Issue 98, Summer 2005

by Joan E. Bertin

The Public Broadcasting Act of 1967, creating the Corporation for Public Broadcasting (CPB), was enacted by Congress to establish an alternative to commercial television to inform, enlighten, and enrich the public and reflect America’s common values and cultural diversity. The Corporation has broad oversight authority over National Public Radio (NPR) and the Public Broadcasting Service (PBS). A significant mandate of the agency is to protect their independence and insulate programming from partisan politics.

Kenneth Tomlinson, chairman of the CPB, one of five Republicans on the nine-person Board, has put a new spin on its role. He wants to correct what he considers a liberal (and anti-Israel) bias in PBS news and public affairs programming.

To that end, without informing the Board, he hired a consultant to monitor Bill Moyers’ show Now for "anti-Bush" and "anti-business" biases, and he promises to monitor Middle East coverage on NPR. However, CPB’s own survey showed that listeners and viewers do not believe the programming is biased. The "balance" has already changed: at CPB’s urging, PBS added two new programs featuring conservative views–Paul Gigot with The Journal Editorial Report, and talk-show commentator Tucker Carlson, who has since left. Additionally, CPB has appointed ombudsmen–one presumably liberal and the other conservative, to "bring balance" to public broadcasting.

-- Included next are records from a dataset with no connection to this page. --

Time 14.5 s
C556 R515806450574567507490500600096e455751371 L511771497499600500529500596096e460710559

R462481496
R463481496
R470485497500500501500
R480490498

And now Congress wants to cut funding.

In a speech to the National Conference on Media Reform on May 15, Bill Moyers, who has recently retired from Now, called some of the charges by Tomlinson and CPB "disturbing, and even dangerous." Now was created, according to Moyers, at a time when studies of public television found that political discussion on public affairs programs offered "a narrow range of perspectives on current issues…Economic news, for example, was almost entirely refracted through the views of business people, investors and business journalists…Non professional workers, labor representatives, consumer advocates and the general public were rarely heard." Now’s mission was to include a diversity of opinions from all sides of the political spectrum. "That," said Moyers, "created a political backlash…we were telling stories that partisans in power didn’t want told and we were getting it right-not rightwing…I’ve always thought the American eagle needed a left wing and a right wing. The right wing would see to it that economic interests had their legitimate concerns addressed. The left wing would see to it that ordinary people were included in the bargain. And both would keep the great bird on course. But with two right wings or two left wings, it’s no longer an eagle, and it’s going to crash."

Whether it is public affairs programs or kids’ shows like Postcards From Buster that are censored, public broadcasting won’t flourish as a political football. Public broadcasting doesn’t serve the public unless it’s independent.